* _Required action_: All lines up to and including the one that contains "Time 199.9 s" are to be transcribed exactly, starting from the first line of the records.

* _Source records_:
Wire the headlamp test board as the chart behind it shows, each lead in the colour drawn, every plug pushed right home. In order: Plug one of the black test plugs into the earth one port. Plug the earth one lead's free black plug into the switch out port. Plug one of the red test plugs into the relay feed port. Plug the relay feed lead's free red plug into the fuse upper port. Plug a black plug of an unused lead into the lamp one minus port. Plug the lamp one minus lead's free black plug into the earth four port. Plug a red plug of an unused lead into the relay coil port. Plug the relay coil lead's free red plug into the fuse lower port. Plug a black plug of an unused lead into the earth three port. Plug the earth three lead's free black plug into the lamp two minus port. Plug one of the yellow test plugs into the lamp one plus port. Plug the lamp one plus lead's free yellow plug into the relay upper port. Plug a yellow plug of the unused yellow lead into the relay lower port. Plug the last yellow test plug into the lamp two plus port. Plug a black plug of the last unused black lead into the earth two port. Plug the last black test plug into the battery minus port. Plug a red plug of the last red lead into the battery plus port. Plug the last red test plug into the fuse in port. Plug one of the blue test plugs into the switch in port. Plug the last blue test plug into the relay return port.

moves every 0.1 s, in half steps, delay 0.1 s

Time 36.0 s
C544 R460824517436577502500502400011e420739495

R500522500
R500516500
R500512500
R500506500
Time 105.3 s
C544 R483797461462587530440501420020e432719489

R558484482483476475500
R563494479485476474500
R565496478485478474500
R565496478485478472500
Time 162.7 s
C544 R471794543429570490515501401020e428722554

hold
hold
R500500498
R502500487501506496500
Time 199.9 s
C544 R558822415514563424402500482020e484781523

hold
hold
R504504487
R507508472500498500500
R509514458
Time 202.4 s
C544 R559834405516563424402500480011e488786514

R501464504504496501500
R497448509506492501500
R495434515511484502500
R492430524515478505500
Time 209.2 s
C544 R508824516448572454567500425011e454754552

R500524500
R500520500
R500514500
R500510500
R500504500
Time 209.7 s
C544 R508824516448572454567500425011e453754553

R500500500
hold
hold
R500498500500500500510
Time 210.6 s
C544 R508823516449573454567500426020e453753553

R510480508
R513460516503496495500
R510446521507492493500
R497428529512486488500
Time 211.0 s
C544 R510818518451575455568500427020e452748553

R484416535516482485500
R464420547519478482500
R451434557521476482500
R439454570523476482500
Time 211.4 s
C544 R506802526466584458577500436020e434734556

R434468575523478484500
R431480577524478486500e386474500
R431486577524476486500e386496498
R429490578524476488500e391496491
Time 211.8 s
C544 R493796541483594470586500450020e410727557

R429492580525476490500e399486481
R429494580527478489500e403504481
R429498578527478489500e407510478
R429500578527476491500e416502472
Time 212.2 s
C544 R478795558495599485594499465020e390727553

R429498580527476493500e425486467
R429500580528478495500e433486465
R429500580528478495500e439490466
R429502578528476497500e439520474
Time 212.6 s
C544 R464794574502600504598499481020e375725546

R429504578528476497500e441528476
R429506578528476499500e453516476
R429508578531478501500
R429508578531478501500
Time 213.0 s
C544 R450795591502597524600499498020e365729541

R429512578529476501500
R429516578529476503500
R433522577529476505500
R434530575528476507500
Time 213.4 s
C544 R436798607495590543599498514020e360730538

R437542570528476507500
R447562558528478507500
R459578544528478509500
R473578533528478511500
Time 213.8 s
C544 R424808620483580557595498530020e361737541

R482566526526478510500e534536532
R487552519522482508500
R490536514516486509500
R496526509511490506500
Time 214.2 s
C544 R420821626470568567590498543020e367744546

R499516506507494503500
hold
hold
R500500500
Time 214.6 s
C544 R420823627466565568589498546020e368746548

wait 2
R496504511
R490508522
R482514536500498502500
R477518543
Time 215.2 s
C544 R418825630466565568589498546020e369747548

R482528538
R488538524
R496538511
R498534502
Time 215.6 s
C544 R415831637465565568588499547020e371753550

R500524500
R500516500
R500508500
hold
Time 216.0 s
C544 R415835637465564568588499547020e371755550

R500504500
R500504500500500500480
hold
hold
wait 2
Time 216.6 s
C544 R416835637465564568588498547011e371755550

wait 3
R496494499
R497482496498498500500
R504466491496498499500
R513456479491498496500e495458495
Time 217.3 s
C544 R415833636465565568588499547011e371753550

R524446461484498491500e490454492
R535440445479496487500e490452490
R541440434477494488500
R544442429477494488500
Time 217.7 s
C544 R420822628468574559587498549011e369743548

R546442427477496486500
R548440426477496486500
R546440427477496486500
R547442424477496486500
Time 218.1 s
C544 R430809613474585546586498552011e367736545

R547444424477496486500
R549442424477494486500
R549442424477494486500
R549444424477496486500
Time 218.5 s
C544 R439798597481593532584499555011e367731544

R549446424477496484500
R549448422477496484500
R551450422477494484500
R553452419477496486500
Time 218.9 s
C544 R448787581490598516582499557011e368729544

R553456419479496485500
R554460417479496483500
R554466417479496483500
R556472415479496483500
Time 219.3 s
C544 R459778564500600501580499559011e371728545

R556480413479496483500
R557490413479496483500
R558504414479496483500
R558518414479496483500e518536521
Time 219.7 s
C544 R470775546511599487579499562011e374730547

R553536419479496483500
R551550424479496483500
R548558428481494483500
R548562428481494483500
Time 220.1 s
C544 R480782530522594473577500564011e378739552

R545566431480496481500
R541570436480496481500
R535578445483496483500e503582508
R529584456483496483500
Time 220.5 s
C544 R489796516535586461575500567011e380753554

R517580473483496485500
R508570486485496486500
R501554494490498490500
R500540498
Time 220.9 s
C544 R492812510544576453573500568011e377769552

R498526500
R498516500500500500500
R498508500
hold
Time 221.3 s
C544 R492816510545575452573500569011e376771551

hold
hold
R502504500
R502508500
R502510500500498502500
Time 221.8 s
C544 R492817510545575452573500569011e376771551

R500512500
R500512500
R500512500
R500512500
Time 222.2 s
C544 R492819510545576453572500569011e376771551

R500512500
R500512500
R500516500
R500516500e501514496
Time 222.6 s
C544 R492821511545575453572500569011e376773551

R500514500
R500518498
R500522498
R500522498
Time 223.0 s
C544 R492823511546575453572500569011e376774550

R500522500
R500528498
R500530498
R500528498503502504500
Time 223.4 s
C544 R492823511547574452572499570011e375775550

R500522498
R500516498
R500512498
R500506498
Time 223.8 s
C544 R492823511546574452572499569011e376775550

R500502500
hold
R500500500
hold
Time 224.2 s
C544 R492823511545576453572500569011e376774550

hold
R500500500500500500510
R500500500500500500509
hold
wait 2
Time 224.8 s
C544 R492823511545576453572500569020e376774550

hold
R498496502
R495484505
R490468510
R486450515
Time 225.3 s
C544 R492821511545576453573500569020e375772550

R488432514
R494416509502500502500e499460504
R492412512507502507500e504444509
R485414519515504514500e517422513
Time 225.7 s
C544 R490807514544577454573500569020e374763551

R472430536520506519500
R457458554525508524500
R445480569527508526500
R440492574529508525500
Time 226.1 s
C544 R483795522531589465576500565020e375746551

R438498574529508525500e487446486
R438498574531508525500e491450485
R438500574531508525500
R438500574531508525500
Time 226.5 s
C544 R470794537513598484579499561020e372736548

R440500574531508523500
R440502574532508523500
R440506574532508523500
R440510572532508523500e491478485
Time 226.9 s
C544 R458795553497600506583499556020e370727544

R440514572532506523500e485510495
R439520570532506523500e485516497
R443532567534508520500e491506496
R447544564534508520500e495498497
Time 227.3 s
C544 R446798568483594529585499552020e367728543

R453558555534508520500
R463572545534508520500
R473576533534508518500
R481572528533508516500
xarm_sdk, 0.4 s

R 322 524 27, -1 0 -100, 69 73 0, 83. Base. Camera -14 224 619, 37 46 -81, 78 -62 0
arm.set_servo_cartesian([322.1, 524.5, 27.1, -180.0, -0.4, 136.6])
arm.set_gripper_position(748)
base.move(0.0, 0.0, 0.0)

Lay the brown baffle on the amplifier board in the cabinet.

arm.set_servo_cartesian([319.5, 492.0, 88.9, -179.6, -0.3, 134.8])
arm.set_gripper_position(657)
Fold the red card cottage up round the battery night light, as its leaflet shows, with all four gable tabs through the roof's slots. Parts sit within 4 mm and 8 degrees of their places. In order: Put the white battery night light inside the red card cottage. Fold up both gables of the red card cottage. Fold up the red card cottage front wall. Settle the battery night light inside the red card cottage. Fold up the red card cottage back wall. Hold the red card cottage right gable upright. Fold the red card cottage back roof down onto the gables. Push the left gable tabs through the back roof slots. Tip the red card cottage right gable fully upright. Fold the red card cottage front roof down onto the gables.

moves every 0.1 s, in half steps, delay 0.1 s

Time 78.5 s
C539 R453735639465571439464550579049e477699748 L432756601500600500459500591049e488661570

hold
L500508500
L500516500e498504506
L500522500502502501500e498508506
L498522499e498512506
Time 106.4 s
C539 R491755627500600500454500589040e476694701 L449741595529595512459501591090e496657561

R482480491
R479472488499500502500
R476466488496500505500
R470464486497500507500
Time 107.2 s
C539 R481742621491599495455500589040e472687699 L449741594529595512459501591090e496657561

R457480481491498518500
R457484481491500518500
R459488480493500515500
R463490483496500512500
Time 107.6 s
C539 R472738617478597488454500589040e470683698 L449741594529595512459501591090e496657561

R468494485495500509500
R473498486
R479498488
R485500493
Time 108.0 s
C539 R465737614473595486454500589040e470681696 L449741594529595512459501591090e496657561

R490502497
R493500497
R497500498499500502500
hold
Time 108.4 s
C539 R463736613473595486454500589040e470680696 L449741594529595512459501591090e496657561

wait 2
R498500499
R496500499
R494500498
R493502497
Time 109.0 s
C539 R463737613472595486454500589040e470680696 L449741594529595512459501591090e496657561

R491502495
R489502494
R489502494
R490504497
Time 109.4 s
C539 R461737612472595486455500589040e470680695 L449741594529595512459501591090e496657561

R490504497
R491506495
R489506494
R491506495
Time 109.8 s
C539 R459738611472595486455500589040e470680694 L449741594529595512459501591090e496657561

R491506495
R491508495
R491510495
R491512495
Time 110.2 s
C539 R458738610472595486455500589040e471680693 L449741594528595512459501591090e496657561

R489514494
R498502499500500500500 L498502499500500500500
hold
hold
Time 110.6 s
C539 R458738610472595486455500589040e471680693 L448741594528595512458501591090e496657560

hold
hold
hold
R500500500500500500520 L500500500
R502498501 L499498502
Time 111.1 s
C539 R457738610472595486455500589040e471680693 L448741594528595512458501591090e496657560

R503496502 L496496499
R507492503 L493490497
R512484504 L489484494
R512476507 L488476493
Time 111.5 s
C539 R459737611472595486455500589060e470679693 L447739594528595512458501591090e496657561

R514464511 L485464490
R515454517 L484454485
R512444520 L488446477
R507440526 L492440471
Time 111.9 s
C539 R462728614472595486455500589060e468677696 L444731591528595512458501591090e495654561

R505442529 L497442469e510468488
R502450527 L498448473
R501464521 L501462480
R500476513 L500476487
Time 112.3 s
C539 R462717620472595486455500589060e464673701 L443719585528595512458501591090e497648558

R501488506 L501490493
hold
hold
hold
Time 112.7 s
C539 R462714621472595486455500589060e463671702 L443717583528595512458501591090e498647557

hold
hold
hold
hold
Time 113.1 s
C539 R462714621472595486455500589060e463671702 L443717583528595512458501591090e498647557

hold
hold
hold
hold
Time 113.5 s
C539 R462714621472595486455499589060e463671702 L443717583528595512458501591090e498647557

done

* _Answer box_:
Wire the headlamp test board as the chart behind it shows, each lead in the colour drawn, every plug pushed right home. In order: Plug one of the black test plugs into the earth one port. Plug the earth one lead's free black plug into the switch out port. Plug one of the red test plugs into the relay feed port. Plug the relay feed lead's free red plug into the fuse upper port. Plug a black plug of an unused lead into the lamp one minus port. Plug the lamp one minus lead's free black plug into the earth four port. Plug a red plug of an unused lead into the relay coil port. Plug the relay coil lead's free red plug into the fuse lower port. Plug a black plug of an unused lead into the earth three port. Plug the earth three lead's free black plug into the lamp two minus port. Plug one of the yellow test plugs into the lamp one plus port. Plug the lamp one plus lead's free yellow plug into the relay upper port. Plug a yellow plug of the unused yellow lead into the relay lower port. Plug the last yellow test plug into the lamp two plus port. Plug a black plug of the last unused black lead into the earth two port. Plug the last black test plug into the battery minus port. Plug a red plug of the last red lead into the battery plus port. Plug the last red test plug into the fuse in port. Plug one of the blue test plugs into the switch in port. Plug the last blue test plug into the relay return port.

moves every 0.1 s, in half steps, delay 0.1 s

Time 36.0 s
C544 R460824517436577502500502400011e420739495

R500522500
R500516500
R500512500
R500506500
Time 105.3 s
C544 R483797461462587530440501420020e432719489

R558484482483476475500
R563494479485476474500
R565496478485478474500
R565496478485478472500
Time 162.7 s
C544 R471794543429570490515501401020e428722554

hold
hold
R500500498
R502500487501506496500
Time 199.9 s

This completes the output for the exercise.